Solidão e Existência
Lucky é o filme de
estreia do discreto ator John Carroll Lynch, filho do cultuado cineasta David
Lynch, que foi muito bem recebido pela crítica no Festival de Locarno, além de
causar ótima impressão em outros festivais ao longo do ano. Chegou em setembro
no circuito comercial como a grande despedida do nonagenário ator Harry Dean
Stanton de antológico desempenho com seu semblante endurecido ressalta as
dificuldades e vicissitudes do cotidiano, veio a falecer no mesmo mês, duas semanas
antes do lançamento do longa.
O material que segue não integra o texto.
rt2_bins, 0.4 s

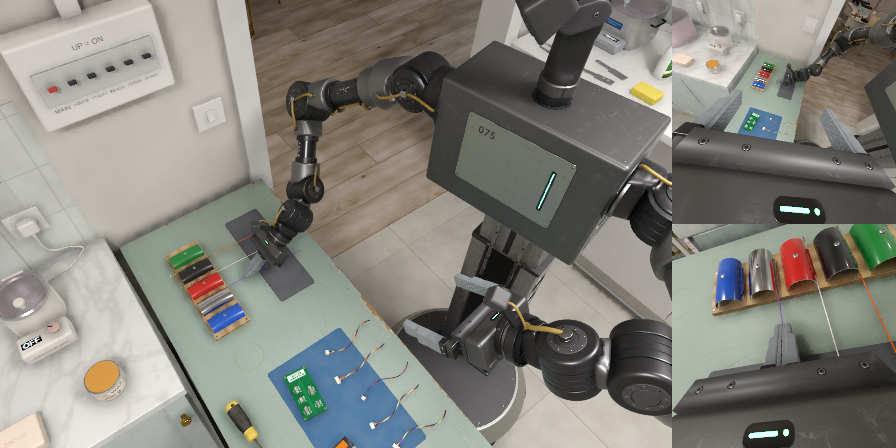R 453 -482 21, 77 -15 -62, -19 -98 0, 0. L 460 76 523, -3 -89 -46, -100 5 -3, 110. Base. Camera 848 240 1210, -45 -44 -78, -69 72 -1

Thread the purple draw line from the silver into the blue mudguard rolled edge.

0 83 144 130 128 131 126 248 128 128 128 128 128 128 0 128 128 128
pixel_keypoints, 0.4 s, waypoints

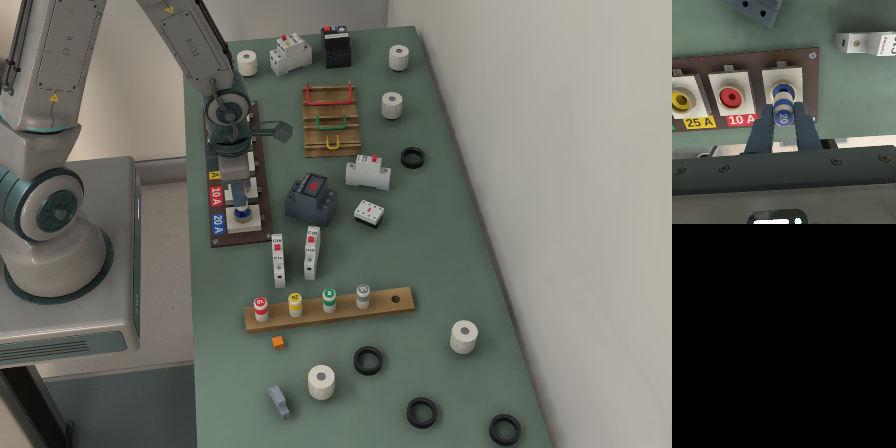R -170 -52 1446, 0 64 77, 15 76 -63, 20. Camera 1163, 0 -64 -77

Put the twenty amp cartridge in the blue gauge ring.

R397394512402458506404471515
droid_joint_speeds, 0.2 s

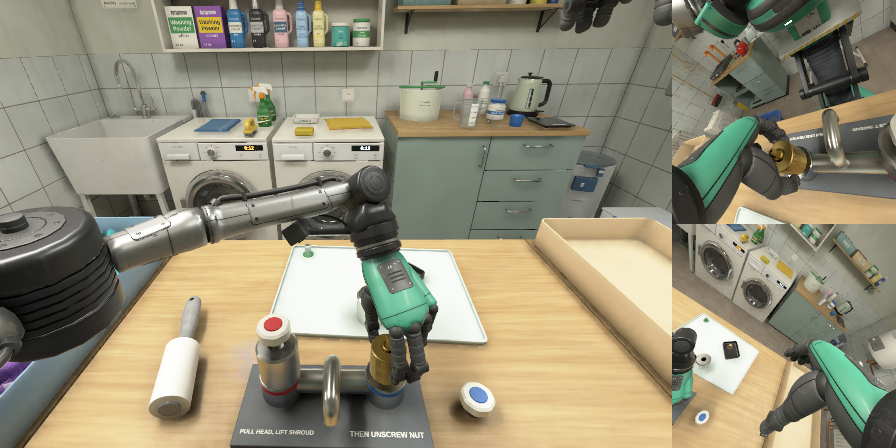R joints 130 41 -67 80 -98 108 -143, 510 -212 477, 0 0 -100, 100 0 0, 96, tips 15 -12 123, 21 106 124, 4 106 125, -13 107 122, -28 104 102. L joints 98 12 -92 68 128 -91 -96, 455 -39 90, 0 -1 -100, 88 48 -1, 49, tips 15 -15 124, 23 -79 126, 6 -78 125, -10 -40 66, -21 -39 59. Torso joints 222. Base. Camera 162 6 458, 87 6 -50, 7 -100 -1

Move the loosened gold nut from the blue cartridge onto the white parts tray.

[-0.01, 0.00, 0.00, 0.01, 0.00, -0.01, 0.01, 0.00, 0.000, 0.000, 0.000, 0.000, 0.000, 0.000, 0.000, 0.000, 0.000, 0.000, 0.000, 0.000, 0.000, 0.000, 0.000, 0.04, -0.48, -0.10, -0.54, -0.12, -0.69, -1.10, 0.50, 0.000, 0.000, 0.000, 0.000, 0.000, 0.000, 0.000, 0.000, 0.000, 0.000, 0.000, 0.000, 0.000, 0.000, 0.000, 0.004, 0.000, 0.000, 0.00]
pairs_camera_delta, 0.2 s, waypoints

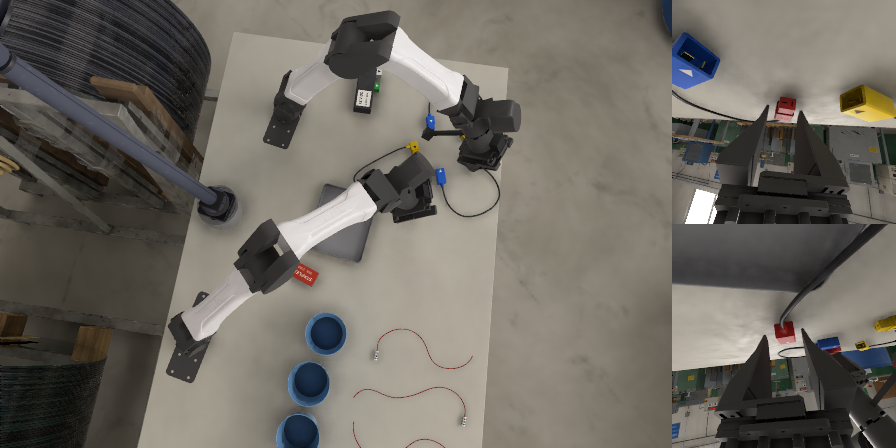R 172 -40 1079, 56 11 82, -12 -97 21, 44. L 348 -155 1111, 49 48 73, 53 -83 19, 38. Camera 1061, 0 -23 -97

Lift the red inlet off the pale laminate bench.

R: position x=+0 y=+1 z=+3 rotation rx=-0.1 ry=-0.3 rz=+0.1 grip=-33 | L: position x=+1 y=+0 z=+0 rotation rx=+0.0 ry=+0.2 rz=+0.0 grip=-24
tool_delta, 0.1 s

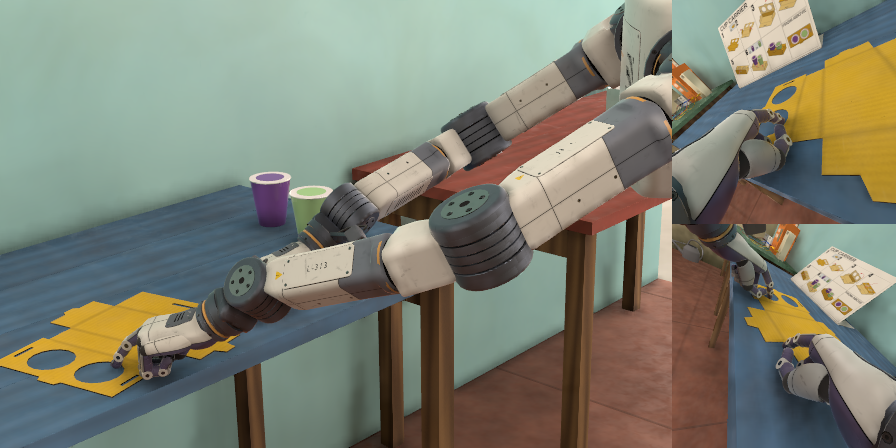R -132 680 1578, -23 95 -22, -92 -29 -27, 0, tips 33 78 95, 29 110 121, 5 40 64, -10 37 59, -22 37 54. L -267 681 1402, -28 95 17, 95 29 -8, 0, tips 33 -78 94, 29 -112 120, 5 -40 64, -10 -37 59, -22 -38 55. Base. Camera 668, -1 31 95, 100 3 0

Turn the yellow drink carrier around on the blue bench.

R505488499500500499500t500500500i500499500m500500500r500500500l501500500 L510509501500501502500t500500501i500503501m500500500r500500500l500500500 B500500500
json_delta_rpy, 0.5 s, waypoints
O astro que estará no remake Twin Peaks, já participou em mais de duas centenas de filmes e
séries, como Alien, A Garota de Rosa
Shocking e a obra-prima Paris, Texas.
Neste seu trabalho derradeiro bem que merecia uma indicação ao Oscar. Uma
realização em que o intérprete se assemelha de maneira mórbida ao
personagem-título, tendo em vista que ambos não se casaram e serviram na
Segunda Guerra Mundial.
A trama aborda o protagonista idoso de 91 anos que perambula
pela pequena cidade onde mora, fumante inveterado que lembra o famoso
personagem da propaganda de uma marca de cigarros, adora fazer palavras
cruzadas e trocar informações com seus amigos numa velha taberna, que soa como
uma terapia, como a do amigo Howard (David Lynch) e seu vínculo com um cágado de
estimação que pode durar até 200 anos, mas que ao fugir de casa busca a alforria;
ou do marinheiro em seu desabafo sobre a garotinha japonesa sorrindo para
buscar o paraíso, em plena guerra; ou da insistência de Lucky para acender o
cigarro dentro do estabelecimento, após um discurso libertário da quebra de paradigmas
das normas rígidas civilizatórias para alcançar a liberdade do homem neste
mundo passageiro. Vive à sua maneira, não faz concessões, é o tipo do
politicamente incorreto até desmaiar num dia qualquer para começar a sentir o
medo da morte, com o diagnóstico lacônico do médico de que apenas está ficando envelhecido.
Com um enxuto roteiro assinado por Logan Sparks e Drago
Sumonja, o drama aborda de forma profunda a terceira idade e a tentativa de viver
com intensidade. Um poema de amor à vida e exaltação à natureza, embora a
decrepitude esteja estampada na fisionomia da compleição física com o fim bem
próximo da morte espreitando. Uma magnífica reflexão sobre o passado e as
amizades sendo fortalecidas neste epílogo de suspiro existencial. Martelam as lembranças
de um rouxinol e seu canto que marcaram a época de garoto diante da morte por
acidente do pássaro. Sem mulher e sem filhos, a companhia diária é apenas o
cigarro e sua gaitinha de boca. Um personagem bronco no início da realização,
mas que aos poucos vai cedendo lugar para um coração que amolece com a
iminência da finitude, como no desabafo à amiga que o visita: “Eu tenho medo!”.
O diretor assim sintetiza numa entrevista à revista Variety: “É um filme sobre
a jornada na qual estamos todos seguindo, tendo de, ao fim, lidar com a
fragilidade da vida, e, se tivermos sorte, podendo desfrutá-la ainda com
vitalidade e valorizando o que realmente importa: cada momento”.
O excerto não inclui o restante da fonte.